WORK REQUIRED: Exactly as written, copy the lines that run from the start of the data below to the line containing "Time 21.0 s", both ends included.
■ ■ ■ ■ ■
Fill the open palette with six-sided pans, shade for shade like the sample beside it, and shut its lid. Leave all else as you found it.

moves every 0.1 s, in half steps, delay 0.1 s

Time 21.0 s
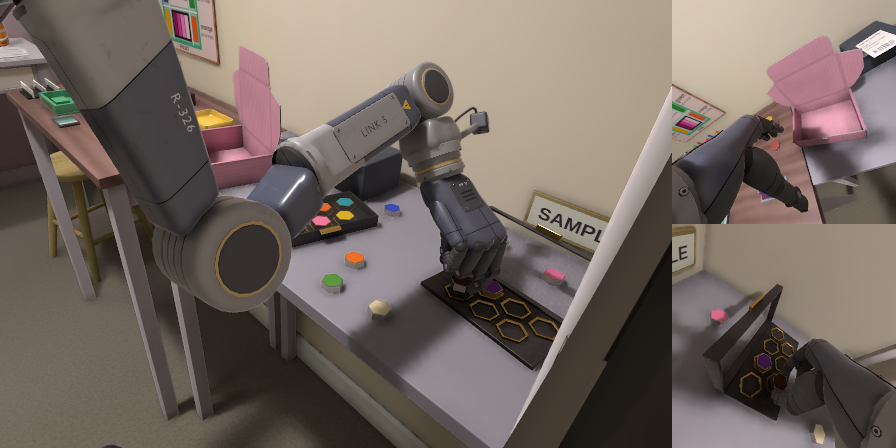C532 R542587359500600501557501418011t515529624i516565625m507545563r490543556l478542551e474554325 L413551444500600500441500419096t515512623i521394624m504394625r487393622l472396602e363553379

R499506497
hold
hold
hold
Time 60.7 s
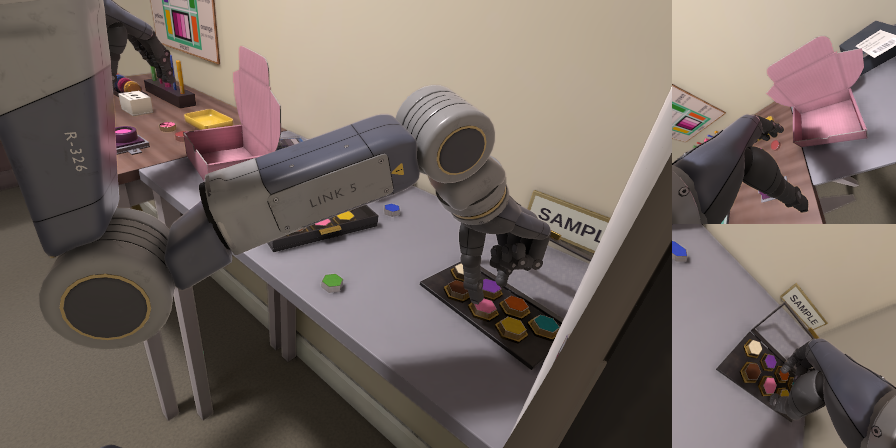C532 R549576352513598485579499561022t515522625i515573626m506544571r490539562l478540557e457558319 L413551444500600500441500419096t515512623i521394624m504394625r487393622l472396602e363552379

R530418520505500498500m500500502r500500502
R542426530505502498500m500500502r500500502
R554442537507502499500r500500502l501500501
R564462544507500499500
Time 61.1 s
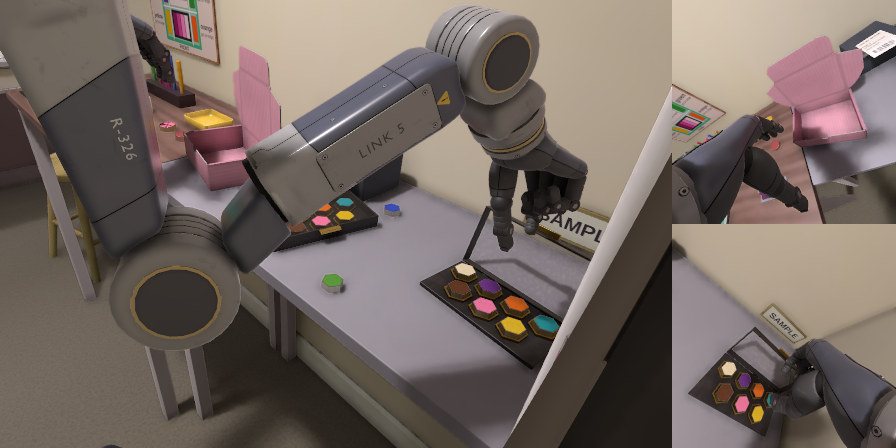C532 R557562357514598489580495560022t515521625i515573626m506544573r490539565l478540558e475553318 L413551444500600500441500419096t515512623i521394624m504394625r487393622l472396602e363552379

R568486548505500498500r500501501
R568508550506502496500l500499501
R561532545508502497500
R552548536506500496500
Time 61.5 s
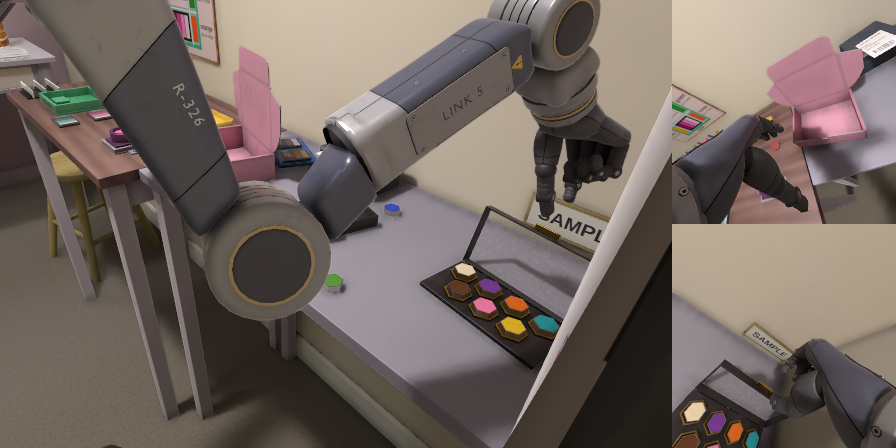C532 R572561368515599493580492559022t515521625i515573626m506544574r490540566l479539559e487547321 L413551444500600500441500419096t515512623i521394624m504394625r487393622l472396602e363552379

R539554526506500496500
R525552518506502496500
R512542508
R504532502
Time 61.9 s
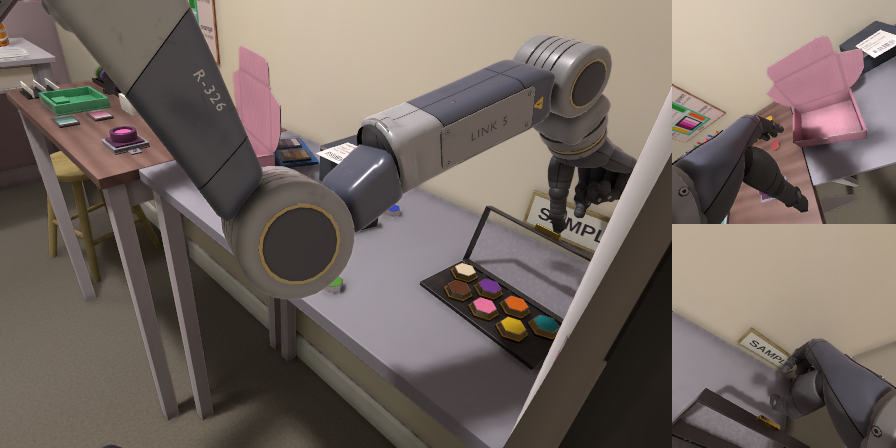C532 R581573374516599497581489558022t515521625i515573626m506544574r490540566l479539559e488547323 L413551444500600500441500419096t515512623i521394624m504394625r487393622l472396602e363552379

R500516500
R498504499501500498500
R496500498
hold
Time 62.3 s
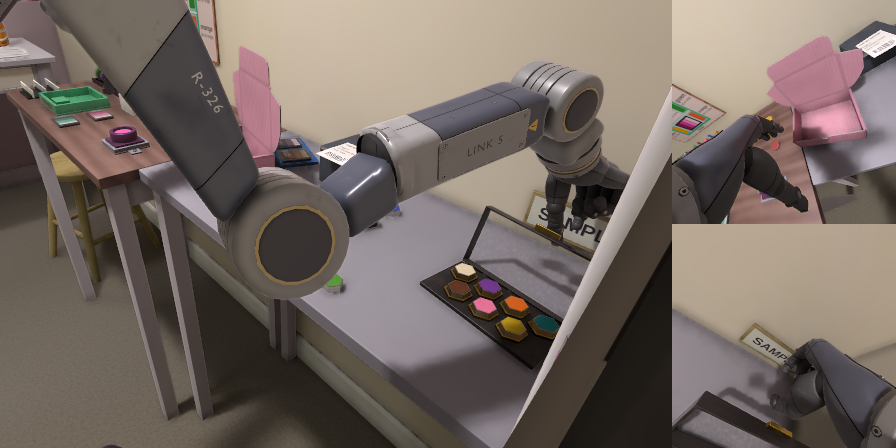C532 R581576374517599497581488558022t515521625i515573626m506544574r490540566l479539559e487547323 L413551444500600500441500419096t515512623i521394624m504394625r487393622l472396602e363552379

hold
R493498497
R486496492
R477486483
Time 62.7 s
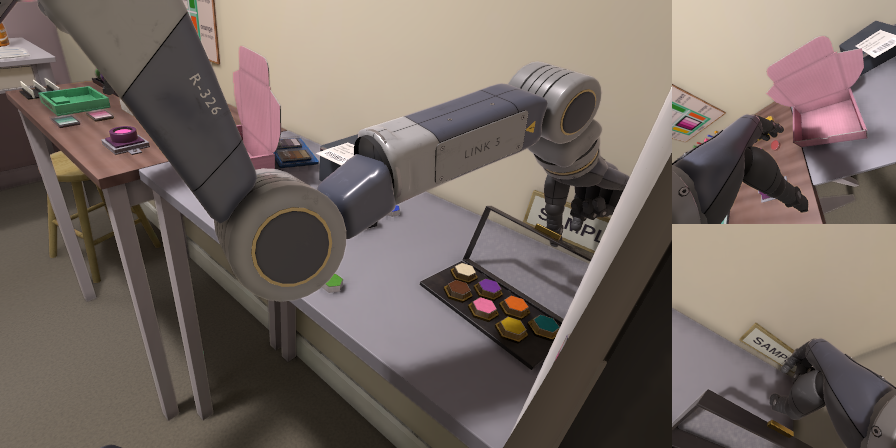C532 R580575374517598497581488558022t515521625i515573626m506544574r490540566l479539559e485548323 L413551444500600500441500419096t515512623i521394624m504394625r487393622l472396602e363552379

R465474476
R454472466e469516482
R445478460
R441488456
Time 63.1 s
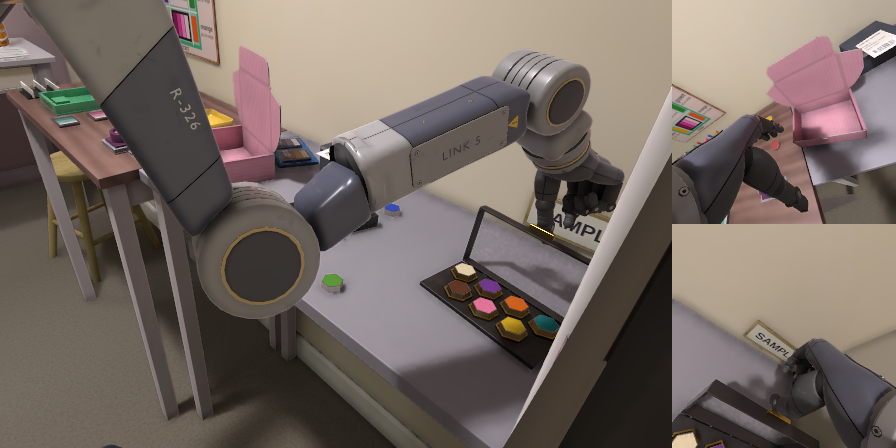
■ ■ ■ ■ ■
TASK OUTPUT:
Fill the open palette with six-sided pans, shade for shade like the sample beside it, and shut its lid. Leave all else as you found it.

moves every 0.1 s, in half steps, delay 0.1 s

Time 21.0 s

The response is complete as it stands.